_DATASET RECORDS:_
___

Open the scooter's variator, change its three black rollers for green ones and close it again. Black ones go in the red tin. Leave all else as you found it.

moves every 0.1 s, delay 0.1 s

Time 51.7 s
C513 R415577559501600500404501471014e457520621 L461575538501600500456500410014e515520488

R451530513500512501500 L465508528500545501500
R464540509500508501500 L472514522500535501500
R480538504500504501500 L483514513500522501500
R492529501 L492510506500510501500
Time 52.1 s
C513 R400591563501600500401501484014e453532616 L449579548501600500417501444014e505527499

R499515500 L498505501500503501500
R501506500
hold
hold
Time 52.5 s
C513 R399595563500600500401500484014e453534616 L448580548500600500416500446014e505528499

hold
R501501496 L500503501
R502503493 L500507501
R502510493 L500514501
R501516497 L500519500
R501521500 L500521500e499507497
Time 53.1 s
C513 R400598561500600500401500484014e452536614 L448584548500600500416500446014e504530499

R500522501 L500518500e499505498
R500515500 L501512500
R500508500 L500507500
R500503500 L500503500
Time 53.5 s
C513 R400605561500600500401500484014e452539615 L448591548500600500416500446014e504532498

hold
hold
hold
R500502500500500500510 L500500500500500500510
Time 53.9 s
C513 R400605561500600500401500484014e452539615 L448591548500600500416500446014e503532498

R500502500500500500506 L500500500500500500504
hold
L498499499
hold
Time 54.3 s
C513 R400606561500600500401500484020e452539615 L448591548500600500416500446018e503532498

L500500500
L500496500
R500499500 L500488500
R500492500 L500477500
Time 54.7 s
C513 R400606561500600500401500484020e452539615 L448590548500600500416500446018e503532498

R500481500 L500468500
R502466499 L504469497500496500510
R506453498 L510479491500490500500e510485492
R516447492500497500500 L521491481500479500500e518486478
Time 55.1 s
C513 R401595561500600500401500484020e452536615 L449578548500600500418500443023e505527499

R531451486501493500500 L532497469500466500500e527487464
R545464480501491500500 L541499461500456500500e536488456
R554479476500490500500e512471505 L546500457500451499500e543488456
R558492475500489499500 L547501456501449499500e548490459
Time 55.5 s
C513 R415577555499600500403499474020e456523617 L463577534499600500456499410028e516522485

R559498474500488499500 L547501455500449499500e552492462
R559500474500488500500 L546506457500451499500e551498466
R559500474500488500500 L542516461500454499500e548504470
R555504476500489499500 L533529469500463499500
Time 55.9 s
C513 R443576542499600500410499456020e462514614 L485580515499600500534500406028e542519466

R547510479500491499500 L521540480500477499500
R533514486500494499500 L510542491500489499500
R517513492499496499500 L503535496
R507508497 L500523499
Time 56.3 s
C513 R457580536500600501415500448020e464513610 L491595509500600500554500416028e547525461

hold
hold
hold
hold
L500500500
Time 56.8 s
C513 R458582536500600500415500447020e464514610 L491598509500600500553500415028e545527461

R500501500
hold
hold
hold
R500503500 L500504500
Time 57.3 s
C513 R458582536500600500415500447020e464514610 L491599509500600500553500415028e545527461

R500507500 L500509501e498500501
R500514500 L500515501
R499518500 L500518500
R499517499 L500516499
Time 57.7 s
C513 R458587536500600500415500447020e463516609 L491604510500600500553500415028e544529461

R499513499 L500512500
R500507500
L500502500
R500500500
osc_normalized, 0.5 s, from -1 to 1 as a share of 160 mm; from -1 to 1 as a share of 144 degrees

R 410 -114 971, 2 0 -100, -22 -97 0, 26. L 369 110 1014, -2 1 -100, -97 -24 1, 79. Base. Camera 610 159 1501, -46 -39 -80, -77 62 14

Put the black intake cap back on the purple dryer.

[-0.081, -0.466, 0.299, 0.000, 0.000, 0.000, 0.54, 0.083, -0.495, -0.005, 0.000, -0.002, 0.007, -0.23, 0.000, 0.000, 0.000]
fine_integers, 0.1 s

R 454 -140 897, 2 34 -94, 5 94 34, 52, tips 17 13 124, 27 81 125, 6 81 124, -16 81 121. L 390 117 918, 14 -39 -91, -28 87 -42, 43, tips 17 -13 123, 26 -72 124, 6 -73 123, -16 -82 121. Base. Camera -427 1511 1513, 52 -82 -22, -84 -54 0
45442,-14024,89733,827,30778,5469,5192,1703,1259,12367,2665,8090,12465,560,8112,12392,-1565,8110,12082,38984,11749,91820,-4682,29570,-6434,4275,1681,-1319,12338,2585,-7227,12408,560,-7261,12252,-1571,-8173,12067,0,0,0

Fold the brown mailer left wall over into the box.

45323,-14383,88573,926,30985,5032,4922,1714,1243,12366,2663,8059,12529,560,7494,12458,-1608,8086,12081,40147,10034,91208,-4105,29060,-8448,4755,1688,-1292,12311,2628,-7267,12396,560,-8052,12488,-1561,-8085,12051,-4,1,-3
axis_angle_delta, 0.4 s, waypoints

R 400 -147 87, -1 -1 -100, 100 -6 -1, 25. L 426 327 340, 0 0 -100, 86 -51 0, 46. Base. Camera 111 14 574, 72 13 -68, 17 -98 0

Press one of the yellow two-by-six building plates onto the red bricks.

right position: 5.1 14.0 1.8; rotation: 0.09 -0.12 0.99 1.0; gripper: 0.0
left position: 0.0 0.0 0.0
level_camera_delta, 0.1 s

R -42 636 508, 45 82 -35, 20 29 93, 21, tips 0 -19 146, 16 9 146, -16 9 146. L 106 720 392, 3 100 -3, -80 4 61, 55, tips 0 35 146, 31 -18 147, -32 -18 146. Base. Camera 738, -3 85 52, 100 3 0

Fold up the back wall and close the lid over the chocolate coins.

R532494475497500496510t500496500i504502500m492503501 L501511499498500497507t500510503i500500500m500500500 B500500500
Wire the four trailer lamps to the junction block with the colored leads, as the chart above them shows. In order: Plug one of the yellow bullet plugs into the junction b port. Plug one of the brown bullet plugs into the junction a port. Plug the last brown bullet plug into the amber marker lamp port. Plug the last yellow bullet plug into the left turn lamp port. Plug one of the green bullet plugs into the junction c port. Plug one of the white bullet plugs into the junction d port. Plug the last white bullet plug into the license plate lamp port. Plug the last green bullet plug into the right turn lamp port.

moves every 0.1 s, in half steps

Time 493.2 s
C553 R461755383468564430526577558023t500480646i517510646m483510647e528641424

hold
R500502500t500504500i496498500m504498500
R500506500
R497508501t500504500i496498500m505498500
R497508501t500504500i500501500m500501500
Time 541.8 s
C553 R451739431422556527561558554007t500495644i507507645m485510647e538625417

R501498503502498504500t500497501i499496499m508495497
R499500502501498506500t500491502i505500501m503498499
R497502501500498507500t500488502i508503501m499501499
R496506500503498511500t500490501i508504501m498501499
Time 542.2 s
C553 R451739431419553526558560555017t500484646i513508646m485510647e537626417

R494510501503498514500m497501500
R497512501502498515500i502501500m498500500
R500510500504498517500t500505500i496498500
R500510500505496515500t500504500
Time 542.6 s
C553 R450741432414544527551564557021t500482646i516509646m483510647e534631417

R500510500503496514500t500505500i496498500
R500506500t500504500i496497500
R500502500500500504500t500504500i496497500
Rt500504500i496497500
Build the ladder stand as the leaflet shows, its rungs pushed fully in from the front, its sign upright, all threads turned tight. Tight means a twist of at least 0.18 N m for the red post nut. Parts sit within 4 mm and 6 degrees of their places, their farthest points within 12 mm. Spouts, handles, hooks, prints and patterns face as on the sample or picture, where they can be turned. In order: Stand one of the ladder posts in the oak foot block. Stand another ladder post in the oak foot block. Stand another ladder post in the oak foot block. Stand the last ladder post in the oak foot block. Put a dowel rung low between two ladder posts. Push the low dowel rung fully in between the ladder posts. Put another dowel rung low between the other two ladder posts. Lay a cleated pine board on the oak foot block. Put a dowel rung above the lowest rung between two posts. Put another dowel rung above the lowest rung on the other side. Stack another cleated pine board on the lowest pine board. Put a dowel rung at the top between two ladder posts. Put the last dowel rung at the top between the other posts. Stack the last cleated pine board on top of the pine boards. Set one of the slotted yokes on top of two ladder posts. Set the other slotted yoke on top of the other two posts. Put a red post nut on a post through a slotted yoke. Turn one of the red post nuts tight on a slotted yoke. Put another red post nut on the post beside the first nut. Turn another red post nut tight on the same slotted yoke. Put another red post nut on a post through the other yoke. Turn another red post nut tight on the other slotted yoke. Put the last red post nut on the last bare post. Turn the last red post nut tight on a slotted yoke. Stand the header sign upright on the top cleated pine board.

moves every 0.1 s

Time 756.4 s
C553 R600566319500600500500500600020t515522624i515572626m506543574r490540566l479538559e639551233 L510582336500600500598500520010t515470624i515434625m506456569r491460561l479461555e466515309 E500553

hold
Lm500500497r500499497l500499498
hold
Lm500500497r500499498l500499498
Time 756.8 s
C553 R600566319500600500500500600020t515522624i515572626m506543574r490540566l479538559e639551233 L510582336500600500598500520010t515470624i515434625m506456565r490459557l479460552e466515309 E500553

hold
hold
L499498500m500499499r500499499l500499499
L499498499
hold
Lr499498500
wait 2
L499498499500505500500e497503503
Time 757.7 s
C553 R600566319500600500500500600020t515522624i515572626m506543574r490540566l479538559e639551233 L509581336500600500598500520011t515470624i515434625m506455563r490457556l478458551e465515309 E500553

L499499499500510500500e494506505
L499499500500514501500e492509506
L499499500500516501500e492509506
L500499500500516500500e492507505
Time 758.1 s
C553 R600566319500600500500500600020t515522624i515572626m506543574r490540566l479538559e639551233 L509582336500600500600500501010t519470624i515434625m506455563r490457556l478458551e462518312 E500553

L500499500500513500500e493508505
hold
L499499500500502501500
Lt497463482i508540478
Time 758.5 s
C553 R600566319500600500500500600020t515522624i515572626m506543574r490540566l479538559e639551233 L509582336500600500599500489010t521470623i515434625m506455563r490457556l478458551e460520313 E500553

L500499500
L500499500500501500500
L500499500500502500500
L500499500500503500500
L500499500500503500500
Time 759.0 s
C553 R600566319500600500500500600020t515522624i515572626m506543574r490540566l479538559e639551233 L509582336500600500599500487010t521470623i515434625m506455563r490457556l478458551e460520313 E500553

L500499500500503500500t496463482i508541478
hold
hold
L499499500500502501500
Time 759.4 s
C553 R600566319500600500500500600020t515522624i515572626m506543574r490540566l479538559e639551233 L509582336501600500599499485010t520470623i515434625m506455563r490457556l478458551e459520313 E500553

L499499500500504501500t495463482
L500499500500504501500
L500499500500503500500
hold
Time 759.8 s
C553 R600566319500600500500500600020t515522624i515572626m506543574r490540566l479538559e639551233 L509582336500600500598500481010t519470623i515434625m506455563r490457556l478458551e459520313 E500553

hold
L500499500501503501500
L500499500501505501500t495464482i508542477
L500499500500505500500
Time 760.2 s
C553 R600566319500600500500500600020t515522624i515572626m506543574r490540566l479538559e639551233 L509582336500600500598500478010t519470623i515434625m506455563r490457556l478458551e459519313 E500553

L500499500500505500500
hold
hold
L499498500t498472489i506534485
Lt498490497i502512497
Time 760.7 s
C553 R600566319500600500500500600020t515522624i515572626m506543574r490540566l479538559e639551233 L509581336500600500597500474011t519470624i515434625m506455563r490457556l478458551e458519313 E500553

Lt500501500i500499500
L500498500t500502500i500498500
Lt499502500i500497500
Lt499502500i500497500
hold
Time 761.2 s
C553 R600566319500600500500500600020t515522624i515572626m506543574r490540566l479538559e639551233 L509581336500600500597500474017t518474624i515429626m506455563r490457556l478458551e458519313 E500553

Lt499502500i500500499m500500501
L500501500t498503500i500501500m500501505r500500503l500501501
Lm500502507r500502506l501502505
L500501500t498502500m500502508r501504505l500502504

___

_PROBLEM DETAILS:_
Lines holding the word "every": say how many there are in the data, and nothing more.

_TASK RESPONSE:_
3